En 1694, est fondé sur le lieu de l'Hôpital Maritime de Brest un jardin destiné à la culture des simples pour la fourniture de plantes médicinales usuelles. II devient rapidement le Jardin Royal des Plantes, lieu d'acclimatation d'une concentration de plantes (2400 espèces différentes en 1804). En fait, une ancienne ordonnance du Roi enjoint tous les capitaines de navires des ports de France d'apporter des graines et plantes des pays étrangers afin de former des jardins botaniques. Ce jardin va accueillir les plantes trop fatiguées de longues traversées. Les jardiniers vont leurs prodiguer les soins essentiels avant d'aller enrichir prioritairement le jardin du Muséum à Paris puis les compléments vers les jardins botaniques des autres villes, faute de place.
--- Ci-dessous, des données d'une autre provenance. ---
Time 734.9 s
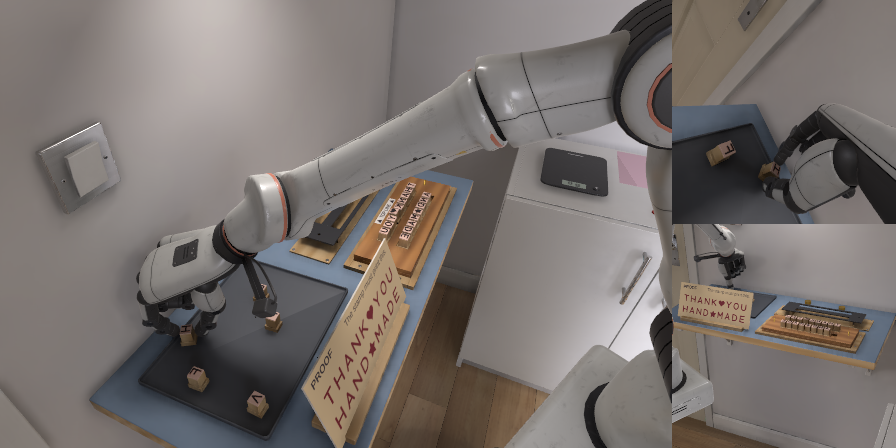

Le jardin de l'Hôpital Maritime avec ses collections considérables tant en graines qu'en plantes précieuses est avec Kew Garden à Londres un des jardins botaniques les plus renommés. Il participe à la fourniture des substances et drogues usuelles pour les malades, contribue à la diffusion de la culture et à l'ornementation de plantes rares et exotiques, à la connaissance de la botanique, au développement de l'horticulture et des cultures coloniales, à l'instruction des officiers de santé, à étoffer le patrimoine botanique breton. II va en outre contribué au développement de l'agriculture et de l'horticulture dans le Finistère.

Des grands fondateurs de l'histoire naturelle.
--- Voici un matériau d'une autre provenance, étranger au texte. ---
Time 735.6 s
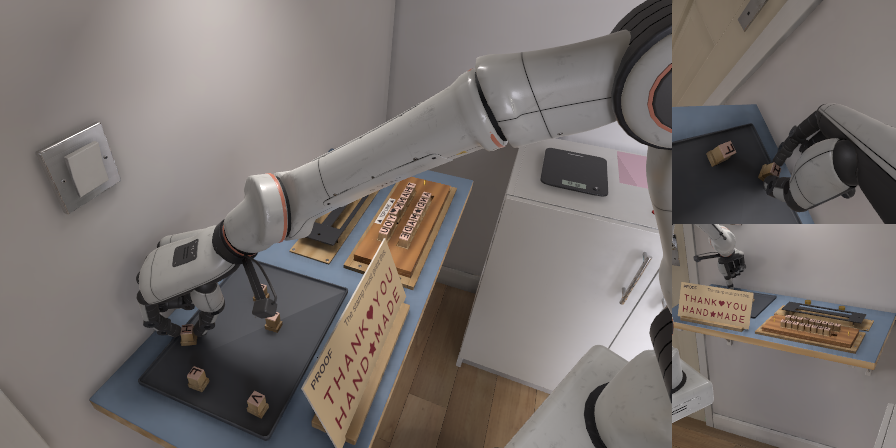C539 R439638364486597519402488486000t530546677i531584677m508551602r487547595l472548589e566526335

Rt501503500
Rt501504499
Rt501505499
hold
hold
De nombreuses expéditions maritimes, militaires et scientifiques partent de Brest à la découverte de terres inconnues. Des savants botanistes parcourent le monde au péril de leur vie : Philibert Commerson embarque avec Bougainville sur "La Boudeuse" en 1766, La Billardière et Riche avec D'Entrecasteaux sur "La Recherché" et "L'Espérance" en 1791 à la recherche de l'expédition du Comte de La Pérouse parti de Brest en 1785.
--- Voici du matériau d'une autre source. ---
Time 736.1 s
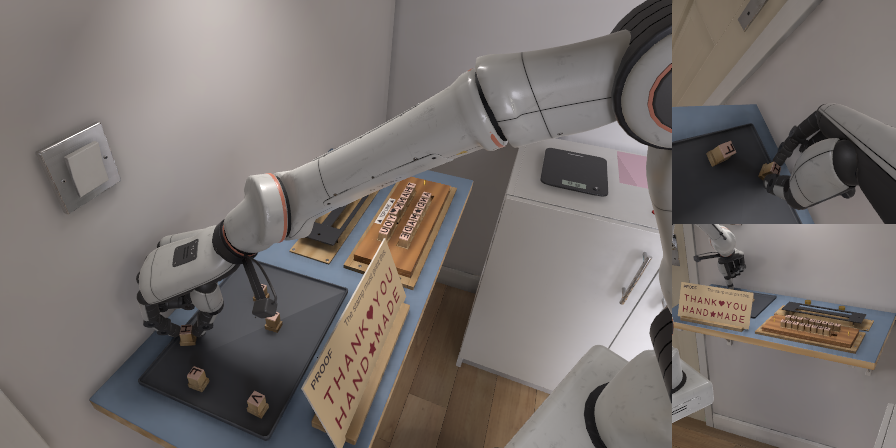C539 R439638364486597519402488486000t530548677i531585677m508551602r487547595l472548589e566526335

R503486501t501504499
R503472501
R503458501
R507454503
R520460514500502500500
Etienne Fiacre Louis Raoul, botaniste né en 1815 à Brest, aujourd'hui bien oublié de sa ville natale a été l'un des derniers français à faire une étude botanique de la Nouvelle-Zélande. II embarque en 1840 à bord de "L'Aube" et collecte des plantes destinées à enrichir le Muséum d'histoire naturelle. Après sa mort, un genre botanique lui sera consacré (Raoulia australis). On dénombre une vingtaine d'espèces en Nouvelle-Zélande et plusieurs plantes porteront l'épithète spécifique "Raoulii".

Vous y trouverez :

Des hortensias, plante emblématique de la Bretagne, découverts au Japon par le botaniste Commerson pendant son voyage autour du monde avec Bougainville ; une plantation de végétaux dans des bacs en bois, rappel des caisses utilisées pour le transport des graines ; des tronçons de bambous fichés dans le sol, utilisés autrefois comme contenants à cause de leur bois creux ; du lin de Nouvelle-Zélande (Phormium tenax) acclimatés pour la création de champs d'expérimentation pour la confection de cordage ; des fraisiers au pied de la passerelle, rappel d'une espèce importée qui a fait la renommée des producteurs de fraise de la presqu'île de Plougastel ; des végétaux originaires de Nouvelle-Zélande en hommage au botaniste brestois Raoul ; des fougères arborescentes plantées au sud le long des fortifications, au feuillage symétrique que l'on pourra admirer depuis la passerelle.

Les plantations sont regroupées dans le jardin en creux suivant leur zone géographique d'origine : Japon, Afrique du Sud, Nouvelle-Zélande, Australie, Amérique du Sud. Elles sont associées de manière systématique, par groupe, dans des bacs en bois et en acier galvanisé, matériaux également utilisés pour la passerelle, pour l'évocation du transport, et de l'horticulture.

Les plantations en partie haute du jardin sont composées des mêmes végétaux présents en partie basse. Ils sont cependant mise en scène, plantés en mélange afin d'évoquer leur attrait horticole, l'ornementation des parcs et jardins des propriétés privées des militaires et de leurs amis en Bretagne, l'enrichissement du patrimoine botanique d'une région aux conditions climatiques si favorables.

Le jardin des explorateurs a ouvert ses portes le 20 mars 2002.

 


Le Jardin des Explorateurs

Rue de la Pointe (Quartier de Recouvrance)
Du 15 mai au 15 septembre, ouvert de 9h à 22h
Du 16 septembre au 14 mai, ouvert de 9h à 18h.